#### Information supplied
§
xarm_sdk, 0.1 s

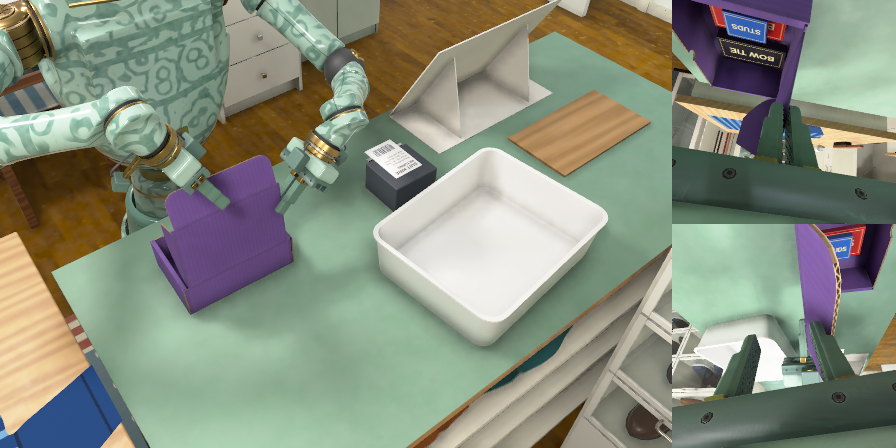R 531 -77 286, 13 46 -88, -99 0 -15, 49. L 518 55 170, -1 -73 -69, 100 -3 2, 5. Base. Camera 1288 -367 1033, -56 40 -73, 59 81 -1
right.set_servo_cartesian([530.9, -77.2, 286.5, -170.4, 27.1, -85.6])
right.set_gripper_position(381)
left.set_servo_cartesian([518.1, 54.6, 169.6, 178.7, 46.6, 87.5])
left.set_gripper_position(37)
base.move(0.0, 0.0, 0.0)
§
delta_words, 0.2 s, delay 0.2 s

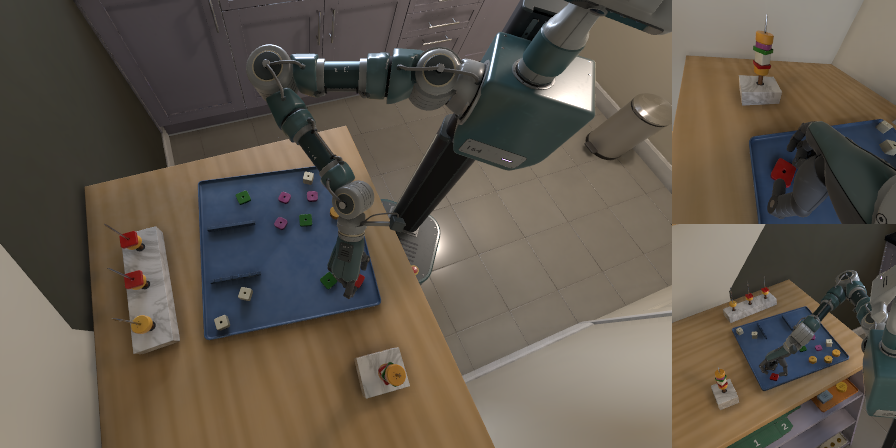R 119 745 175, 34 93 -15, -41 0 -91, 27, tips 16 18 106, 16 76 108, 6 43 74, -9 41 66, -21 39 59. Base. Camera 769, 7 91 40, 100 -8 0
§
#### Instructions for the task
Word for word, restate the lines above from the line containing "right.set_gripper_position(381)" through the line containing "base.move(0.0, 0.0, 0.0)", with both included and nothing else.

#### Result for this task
right.set_gripper_position(381)
left.set_servo_cartesian([518.1, 54.6, 169.6, 178.7, 46.6, 87.5])
left.set_gripper_position(37)
base.move(0.0, 0.0, 0.0)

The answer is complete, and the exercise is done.